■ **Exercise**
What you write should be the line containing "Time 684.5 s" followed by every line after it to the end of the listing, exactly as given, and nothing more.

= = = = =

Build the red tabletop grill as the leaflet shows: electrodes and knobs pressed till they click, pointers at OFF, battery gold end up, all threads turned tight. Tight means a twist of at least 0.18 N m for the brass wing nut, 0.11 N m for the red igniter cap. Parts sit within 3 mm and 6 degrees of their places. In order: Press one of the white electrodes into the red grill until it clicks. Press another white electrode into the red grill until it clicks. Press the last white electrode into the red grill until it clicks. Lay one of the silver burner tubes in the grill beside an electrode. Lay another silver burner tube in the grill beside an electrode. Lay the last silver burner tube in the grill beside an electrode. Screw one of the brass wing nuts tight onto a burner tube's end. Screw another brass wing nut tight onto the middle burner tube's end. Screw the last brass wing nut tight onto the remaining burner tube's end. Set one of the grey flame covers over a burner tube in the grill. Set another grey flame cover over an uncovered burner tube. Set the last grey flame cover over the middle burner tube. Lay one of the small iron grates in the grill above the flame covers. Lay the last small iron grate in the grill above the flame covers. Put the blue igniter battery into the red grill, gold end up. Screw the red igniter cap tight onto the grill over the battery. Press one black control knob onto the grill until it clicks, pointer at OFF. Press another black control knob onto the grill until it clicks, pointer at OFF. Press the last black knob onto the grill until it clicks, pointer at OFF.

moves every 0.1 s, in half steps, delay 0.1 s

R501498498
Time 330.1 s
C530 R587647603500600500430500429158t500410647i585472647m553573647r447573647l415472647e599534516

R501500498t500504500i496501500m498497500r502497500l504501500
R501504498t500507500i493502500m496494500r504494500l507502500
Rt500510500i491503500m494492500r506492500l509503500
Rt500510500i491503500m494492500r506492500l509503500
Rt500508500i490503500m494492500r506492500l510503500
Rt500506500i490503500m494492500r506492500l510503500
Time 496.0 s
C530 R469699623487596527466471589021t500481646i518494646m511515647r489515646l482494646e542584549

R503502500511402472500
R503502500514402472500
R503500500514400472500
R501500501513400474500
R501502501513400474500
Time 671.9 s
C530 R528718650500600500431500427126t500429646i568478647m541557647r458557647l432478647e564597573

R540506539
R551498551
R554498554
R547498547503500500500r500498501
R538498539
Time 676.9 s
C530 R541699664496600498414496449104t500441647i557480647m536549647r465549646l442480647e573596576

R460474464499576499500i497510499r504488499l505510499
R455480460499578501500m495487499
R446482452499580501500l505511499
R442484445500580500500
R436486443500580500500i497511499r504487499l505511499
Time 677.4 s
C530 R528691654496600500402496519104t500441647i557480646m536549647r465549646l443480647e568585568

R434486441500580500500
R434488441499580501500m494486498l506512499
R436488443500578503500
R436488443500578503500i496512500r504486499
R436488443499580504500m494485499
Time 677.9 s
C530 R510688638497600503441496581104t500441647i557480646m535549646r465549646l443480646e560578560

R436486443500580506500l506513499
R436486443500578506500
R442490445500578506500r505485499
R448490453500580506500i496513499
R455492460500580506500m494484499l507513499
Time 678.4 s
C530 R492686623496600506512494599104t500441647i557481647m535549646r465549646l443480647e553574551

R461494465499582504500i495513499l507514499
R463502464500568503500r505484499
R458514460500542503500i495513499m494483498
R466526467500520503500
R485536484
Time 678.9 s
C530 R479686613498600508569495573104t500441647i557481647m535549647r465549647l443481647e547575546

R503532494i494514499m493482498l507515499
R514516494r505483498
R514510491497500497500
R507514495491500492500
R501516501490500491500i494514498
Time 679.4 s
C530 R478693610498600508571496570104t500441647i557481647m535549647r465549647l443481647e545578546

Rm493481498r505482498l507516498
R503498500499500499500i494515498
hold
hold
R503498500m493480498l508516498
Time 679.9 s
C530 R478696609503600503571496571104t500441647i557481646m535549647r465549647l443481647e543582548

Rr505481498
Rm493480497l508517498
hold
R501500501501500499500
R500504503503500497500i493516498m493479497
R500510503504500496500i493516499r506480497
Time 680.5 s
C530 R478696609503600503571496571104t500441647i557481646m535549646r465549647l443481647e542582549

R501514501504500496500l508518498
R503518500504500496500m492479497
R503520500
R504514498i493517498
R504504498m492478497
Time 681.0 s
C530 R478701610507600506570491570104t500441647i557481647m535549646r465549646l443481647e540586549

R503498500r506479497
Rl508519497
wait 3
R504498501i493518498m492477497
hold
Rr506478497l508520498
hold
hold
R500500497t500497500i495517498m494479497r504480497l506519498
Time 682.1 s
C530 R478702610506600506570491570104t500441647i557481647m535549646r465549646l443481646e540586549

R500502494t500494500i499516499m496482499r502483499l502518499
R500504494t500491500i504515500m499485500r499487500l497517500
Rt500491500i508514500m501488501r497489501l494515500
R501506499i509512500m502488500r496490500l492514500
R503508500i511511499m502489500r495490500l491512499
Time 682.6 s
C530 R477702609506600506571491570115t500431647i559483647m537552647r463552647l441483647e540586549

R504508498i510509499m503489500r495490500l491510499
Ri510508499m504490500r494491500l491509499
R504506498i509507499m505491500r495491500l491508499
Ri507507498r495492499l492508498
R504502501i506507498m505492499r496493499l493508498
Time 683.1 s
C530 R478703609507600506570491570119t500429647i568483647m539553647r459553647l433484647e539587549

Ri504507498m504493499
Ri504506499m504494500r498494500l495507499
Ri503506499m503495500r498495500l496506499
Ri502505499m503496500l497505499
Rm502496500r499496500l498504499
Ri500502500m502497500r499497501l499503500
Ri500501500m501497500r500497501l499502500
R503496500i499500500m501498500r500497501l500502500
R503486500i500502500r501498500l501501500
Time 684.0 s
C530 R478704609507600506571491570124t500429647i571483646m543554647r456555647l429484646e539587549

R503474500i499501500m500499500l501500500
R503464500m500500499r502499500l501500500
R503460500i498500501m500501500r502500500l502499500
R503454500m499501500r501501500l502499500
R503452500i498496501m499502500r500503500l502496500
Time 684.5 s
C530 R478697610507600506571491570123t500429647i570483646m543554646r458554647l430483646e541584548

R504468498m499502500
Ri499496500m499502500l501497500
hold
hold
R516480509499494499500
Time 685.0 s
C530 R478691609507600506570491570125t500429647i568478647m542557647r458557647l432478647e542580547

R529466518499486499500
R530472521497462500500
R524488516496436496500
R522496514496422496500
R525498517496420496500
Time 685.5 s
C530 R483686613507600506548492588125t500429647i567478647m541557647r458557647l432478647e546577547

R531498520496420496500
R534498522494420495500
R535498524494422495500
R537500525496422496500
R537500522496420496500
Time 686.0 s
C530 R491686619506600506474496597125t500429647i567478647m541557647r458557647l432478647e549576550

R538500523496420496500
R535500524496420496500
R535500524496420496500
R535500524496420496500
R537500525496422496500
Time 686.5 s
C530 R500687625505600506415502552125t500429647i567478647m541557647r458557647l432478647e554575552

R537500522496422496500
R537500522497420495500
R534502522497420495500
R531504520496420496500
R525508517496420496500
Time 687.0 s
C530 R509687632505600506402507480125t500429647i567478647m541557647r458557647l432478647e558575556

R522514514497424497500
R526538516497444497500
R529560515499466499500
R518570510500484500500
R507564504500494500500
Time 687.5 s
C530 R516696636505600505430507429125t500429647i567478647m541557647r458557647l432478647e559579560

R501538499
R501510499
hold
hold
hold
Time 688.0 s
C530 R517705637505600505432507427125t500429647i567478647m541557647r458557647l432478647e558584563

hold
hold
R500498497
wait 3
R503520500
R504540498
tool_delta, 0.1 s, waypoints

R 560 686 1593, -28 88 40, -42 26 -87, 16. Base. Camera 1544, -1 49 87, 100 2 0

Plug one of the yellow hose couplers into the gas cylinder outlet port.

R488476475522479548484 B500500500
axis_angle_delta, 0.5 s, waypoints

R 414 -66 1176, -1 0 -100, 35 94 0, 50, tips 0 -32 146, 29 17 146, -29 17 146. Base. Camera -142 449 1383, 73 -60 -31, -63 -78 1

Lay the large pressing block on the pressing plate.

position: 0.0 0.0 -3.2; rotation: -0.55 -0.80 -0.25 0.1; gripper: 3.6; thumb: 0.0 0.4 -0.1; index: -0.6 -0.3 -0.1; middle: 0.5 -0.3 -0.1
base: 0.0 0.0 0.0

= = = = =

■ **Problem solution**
Time 684.5 s
C530 R478697610507600506571491570123t500429647i570483646m543554646r458554647l430483646e541584548

R504468498m499502500
Ri499496500m499502500l501497500
hold
hold
R516480509499494499500
Time 685.0 s
C530 R478691609507600506570491570125t500429647i568478647m542557647r458557647l432478647e542580547

R529466518499486499500
R530472521497462500500
R524488516496436496500
R522496514496422496500
R525498517496420496500
Time 685.5 s
C530 R483686613507600506548492588125t500429647i567478647m541557647r458557647l432478647e546577547

R531498520496420496500
R534498522494420495500
R535498524494422495500
R537500525496422496500
R537500522496420496500
Time 686.0 s
C530 R491686619506600506474496597125t500429647i567478647m541557647r458557647l432478647e549576550

R538500523496420496500
R535500524496420496500
R535500524496420496500
R535500524496420496500
R537500525496422496500
Time 686.5 s
C530 R500687625505600506415502552125t500429647i567478647m541557647r458557647l432478647e554575552

R537500522496422496500
R537500522497420495500
R534502522497420495500
R531504520496420496500
R525508517496420496500
Time 687.0 s
C530 R509687632505600506402507480125t500429647i567478647m541557647r458557647l432478647e558575556

R522514514497424497500
R526538516497444497500
R529560515499466499500
R518570510500484500500
R507564504500494500500
Time 687.5 s
C530 R516696636505600505430507429125t500429647i567478647m541557647r458557647l432478647e559579560

R501538499
R501510499
hold
hold
hold
Time 688.0 s
C530 R517705637505600505432507427125t500429647i567478647m541557647r458557647l432478647e558584563

hold
hold
R500498497
wait 3
R503520500
R504540498
tool_delta, 0.1 s, waypoints

R 560 686 1593, -28 88 40, -42 26 -87, 16. Base. Camera 1544, -1 49 87, 100 2 0

Plug one of the yellow hose couplers into the gas cylinder outlet port.

R488476475522479548484 B500500500
axis_angle_delta, 0.5 s, waypoints

R 414 -66 1176, -1 0 -100, 35 94 0, 50, tips 0 -32 146, 29 17 146, -29 17 146. Base. Camera -142 449 1383, 73 -60 -31, -63 -78 1

Lay the large pressing block on the pressing plate.

position: 0.0 0.0 -3.2; rotation: -0.55 -0.80 -0.25 0.1; gripper: 3.6; thumb: 0.0 0.4 -0.1; index: -0.6 -0.3 -0.1; middle: 0.5 -0.3 -0.1
base: 0.0 0.0 0.0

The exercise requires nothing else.